There are two instances in riddle.he of a space followed by a NUL byte, so
grep -P '[ \t]\r?$' riddles.he
finds a match when the $ matches just before the NUL byte.
-a is one way to get the behavior you evidently expected. Another (perhaps
better) way is -z. The command:
grep -zP '[ \t]\r?\n' riddles.he
outputs nothing and exits with status 1.
>From 7cfd9d20773e1a67cb085a14206fd33274c64387 Mon Sep 17 00:00:00 2001
From: Paul Eggert <egg...@cs.ucla.edu>
Date: Tue, 5 Apr 2016 23:53:30 -0700
Subject: [PATCH] Give another example of binary file processing
Problem reported by Shlomi Fish
* doc/grep.texi (File and Directory Selection):
Document that 'q$' might match 'q' followed by a NUL
if --binary-files=binary is in effect.
---
doc/grep.texi | 14 ++++++++++----
1 file changed, 10 insertions(+), 4 deletions(-)
diff --git a/doc/grep.texi b/doc/grep.texi
index 074113b..1d3d5cb 100644
--- a/doc/grep.texi
+++ b/doc/grep.texi
@@ -607,10 +607,6 @@ By default, @var{type} is @samp{binary}, and when @command{grep}
discovers that a file is binary it suppresses any further output, and
instead outputs either a one-line message saying that a binary file
matches, or no message if there is no match.
-When processing binary data, @command{grep} may treat non-text bytes
-as line terminators; for example, the pattern @samp{.} (period) might
-not match a null byte, as the null byte might be treated as a line
-terminator even without the @option{-z} (@option{--null-data}) option.
If @var{type} is @samp{without-match},
when @command{grep} discovers that a file is binary
@@ -621,6 +617,16 @@ If @var{type} is @samp{text},
@command{grep} processes a binary file as if it were text;
this is equivalent to the @option{-a} option.

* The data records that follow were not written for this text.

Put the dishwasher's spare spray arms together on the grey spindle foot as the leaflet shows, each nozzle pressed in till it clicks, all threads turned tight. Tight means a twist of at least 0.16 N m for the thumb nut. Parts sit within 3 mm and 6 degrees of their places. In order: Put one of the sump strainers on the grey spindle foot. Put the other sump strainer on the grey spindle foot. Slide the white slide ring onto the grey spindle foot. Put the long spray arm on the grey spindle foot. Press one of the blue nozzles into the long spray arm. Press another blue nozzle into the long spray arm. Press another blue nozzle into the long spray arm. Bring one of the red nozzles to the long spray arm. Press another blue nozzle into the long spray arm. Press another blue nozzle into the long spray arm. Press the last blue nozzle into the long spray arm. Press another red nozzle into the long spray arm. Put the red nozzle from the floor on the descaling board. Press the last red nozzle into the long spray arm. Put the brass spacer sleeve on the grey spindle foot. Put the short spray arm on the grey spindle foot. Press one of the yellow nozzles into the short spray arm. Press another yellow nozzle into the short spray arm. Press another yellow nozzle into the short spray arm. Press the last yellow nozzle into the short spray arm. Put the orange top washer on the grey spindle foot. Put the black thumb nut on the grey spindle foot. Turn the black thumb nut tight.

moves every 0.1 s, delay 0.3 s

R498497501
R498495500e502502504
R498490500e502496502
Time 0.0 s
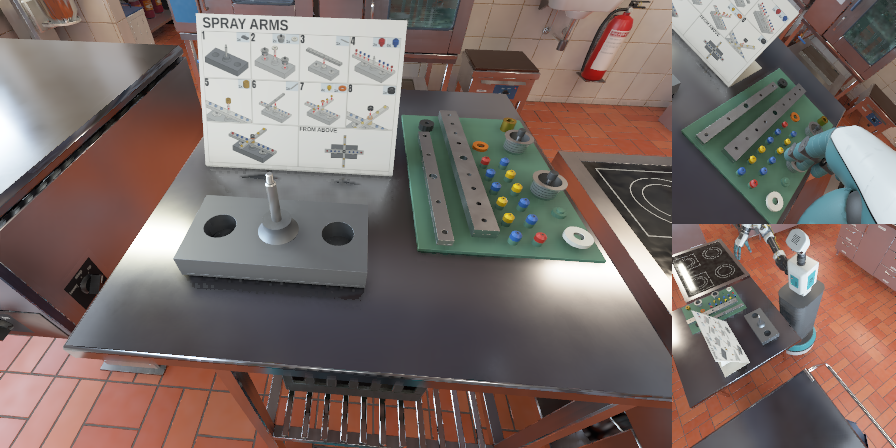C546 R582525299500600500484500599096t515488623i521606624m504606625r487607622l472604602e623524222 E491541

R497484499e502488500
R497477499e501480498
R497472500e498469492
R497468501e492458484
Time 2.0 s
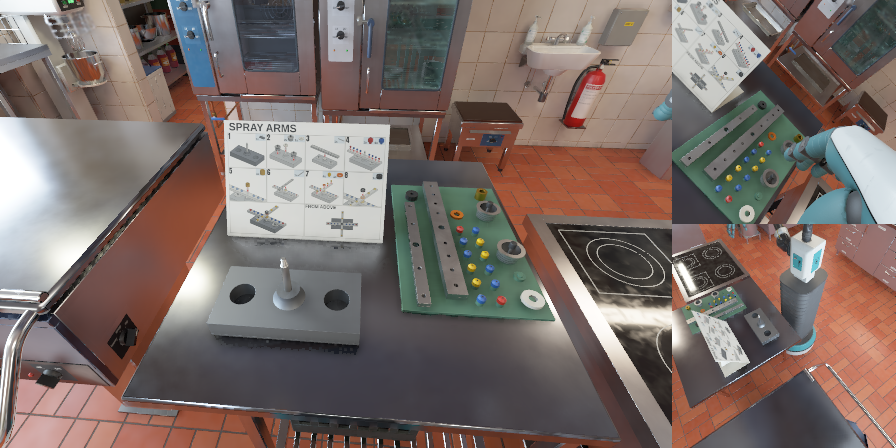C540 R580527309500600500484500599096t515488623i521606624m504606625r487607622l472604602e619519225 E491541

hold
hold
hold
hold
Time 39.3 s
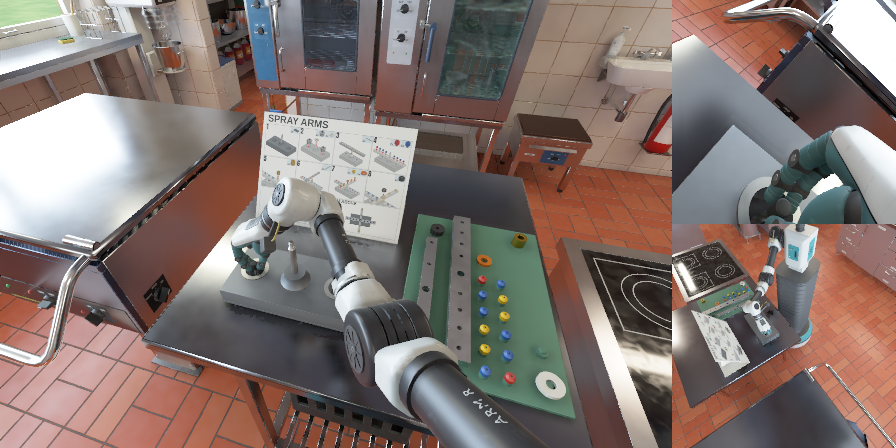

+When @var{type} is @samp{binary}, @command{grep} may treat non-text
+bytes as line terminators even without the @option{-z}
+(@option{--null-data}) option. This means choosing @samp{binary}
+versus @samp{text} can affect whether a pattern matches a file. For
+example, when @var{type} is @samp{binary} the pattern @samp{q$} might
+match @samp{q} immediately followed by a null byte, even though this
+is not matched when @var{type} is @samp{text}. Conversely, when
+@var{type} is @samp{binary} the pattern @samp{.} (period) might not
+match a null byte.
+
@emph{Warning:} @samp{--binary-files=text} might output binary garbage,
which can have nasty side effects
if the output is a terminal and
--
2.5.5